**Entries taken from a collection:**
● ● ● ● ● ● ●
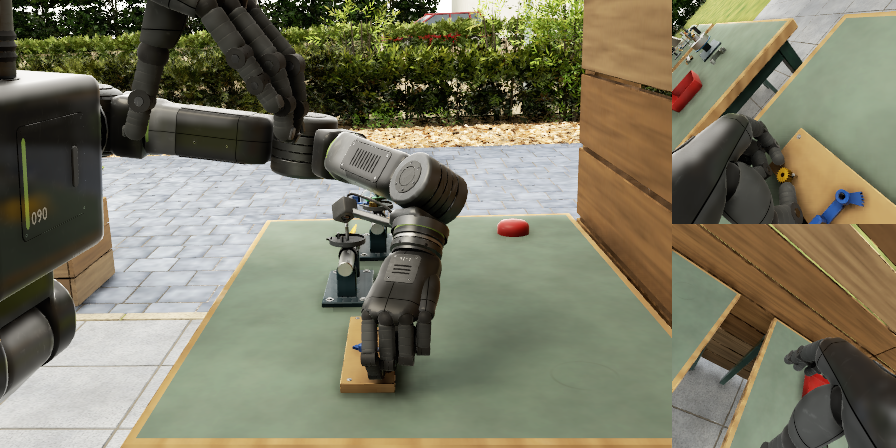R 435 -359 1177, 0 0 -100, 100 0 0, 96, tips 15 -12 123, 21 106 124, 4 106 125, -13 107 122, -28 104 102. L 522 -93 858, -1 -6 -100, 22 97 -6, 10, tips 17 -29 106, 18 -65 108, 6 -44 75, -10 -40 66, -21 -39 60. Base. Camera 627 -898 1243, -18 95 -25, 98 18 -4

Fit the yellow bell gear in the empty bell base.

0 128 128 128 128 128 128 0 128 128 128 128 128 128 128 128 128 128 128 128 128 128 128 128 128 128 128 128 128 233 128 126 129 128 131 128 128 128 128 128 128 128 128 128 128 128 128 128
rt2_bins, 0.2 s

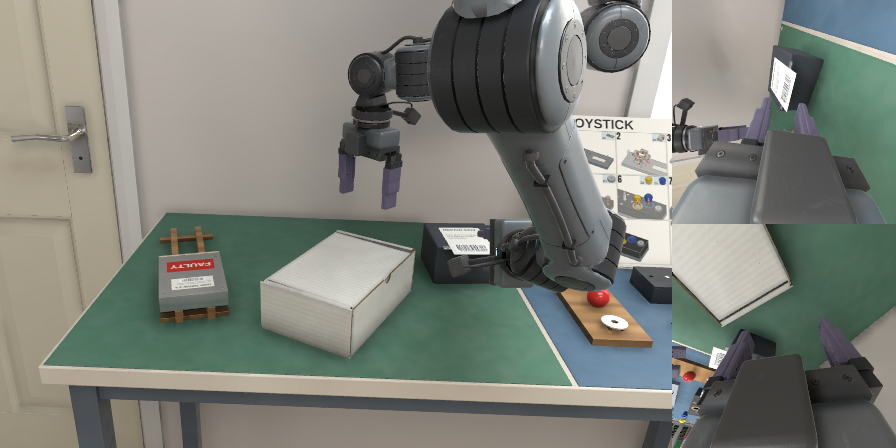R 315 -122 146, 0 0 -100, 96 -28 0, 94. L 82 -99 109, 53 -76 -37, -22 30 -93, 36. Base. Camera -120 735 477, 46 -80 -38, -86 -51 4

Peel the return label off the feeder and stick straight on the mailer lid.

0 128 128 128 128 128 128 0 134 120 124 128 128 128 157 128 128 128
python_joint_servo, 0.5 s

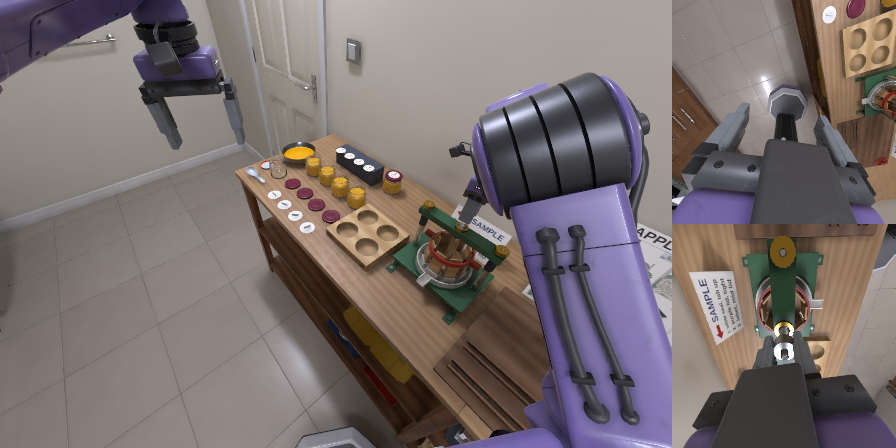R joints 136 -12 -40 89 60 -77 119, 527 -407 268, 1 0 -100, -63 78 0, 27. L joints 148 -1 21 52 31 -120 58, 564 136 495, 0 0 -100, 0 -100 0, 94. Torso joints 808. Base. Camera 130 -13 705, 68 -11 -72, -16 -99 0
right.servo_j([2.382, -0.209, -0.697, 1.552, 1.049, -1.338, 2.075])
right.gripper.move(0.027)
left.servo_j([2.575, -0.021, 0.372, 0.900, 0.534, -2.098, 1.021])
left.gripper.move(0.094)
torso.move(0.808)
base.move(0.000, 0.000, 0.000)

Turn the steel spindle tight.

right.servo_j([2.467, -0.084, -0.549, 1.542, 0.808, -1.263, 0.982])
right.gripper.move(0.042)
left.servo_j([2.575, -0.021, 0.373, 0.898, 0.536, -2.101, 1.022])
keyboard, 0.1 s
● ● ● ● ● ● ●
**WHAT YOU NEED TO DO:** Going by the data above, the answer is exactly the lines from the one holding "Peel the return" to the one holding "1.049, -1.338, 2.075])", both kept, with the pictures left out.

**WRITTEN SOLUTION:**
Peel the return label off the feeder and stick straight on the mailer lid.

0 128 128 128 128 128 128 0 134 120 124 128 128 128 157 128 128 128
python_joint_servo, 0.5 s

R joints 136 -12 -40 89 60 -77 119, 527 -407 268, 1 0 -100, -63 78 0, 27. L joints 148 -1 21 52 31 -120 58, 564 136 495, 0 0 -100, 0 -100 0, 94. Torso joints 808. Base. Camera 130 -13 705, 68 -11 -72, -16 -99 0
right.servo_j([2.382, -0.209, -0.697, 1.552, 1.049, -1.338, 2.075])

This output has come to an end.